Alex Jones has a great bit in Waking Life. One of the best scenes in the movie. It probably wasn't written by him, but I think it was written for him, and his particular style of angry rhetoric (need to watch the DVD commentary again).
posted by Eideteker at 8:45 AM on March 2, 2011 [3 favorites]


He's also got a walk-on in A Scanner Darkly that I find a little troubling when I contextualize it as being 'Alex Jones': He comes out of the dark, dressed in a suit & tie and shouting on a megaphone about Substance D being a government-corporate plot to control people. He's almost immediately jumped by a gang of thugs in riot gear who taser him and bundle him into an unmarked black van. Meanwhile, Bob Arctor watches slack jawed, obviously torn about whether what he's just seen is real.

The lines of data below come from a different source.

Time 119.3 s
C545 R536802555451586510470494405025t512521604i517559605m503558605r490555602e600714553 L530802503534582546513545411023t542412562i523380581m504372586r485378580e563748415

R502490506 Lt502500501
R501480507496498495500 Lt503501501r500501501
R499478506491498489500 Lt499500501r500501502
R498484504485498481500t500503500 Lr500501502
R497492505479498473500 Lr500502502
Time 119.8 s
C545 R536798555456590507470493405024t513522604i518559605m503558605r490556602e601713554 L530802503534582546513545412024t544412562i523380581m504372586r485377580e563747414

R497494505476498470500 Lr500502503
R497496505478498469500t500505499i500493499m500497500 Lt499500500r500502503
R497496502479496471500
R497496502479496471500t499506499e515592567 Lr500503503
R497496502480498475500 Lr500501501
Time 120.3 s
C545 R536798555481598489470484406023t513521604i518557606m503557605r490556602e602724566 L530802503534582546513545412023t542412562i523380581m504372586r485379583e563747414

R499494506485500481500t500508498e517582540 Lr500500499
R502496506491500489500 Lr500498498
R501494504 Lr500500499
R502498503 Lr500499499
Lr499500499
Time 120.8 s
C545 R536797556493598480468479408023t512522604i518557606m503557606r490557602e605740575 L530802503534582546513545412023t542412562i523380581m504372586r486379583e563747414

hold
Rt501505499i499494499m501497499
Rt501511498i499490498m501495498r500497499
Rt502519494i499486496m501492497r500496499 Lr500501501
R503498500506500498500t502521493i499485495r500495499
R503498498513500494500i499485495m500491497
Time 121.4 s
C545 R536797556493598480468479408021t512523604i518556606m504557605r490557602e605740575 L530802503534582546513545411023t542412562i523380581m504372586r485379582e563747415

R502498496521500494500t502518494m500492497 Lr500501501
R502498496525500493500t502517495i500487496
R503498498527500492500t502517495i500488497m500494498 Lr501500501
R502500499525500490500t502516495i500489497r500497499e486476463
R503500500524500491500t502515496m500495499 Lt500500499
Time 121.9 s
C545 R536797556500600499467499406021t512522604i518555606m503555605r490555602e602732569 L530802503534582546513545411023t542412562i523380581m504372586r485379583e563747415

I find conspiracy theories fascinating and have gotten into a few over the years, but ultimately I'm afraid they do much, much more harm than good. I struggle with how to draw a line between the ones that serve the oppressor and the ones that serve to undermine them. Jones seems mostly in the former group to me.
posted by lodurr at 8:58 AM on March 2, 2011


A new age of media was dawning, and Jones was one of its earliest pioneers. "Alex Jones is a model for people to create their own media," says Michael Harrison, editor of the industry trade magazine Talkers. "When the history is written of talk broadcasting's transition from the corporate model of the 20th century to the digital, independent model of the 21st century, he will be considered an early trailblazer."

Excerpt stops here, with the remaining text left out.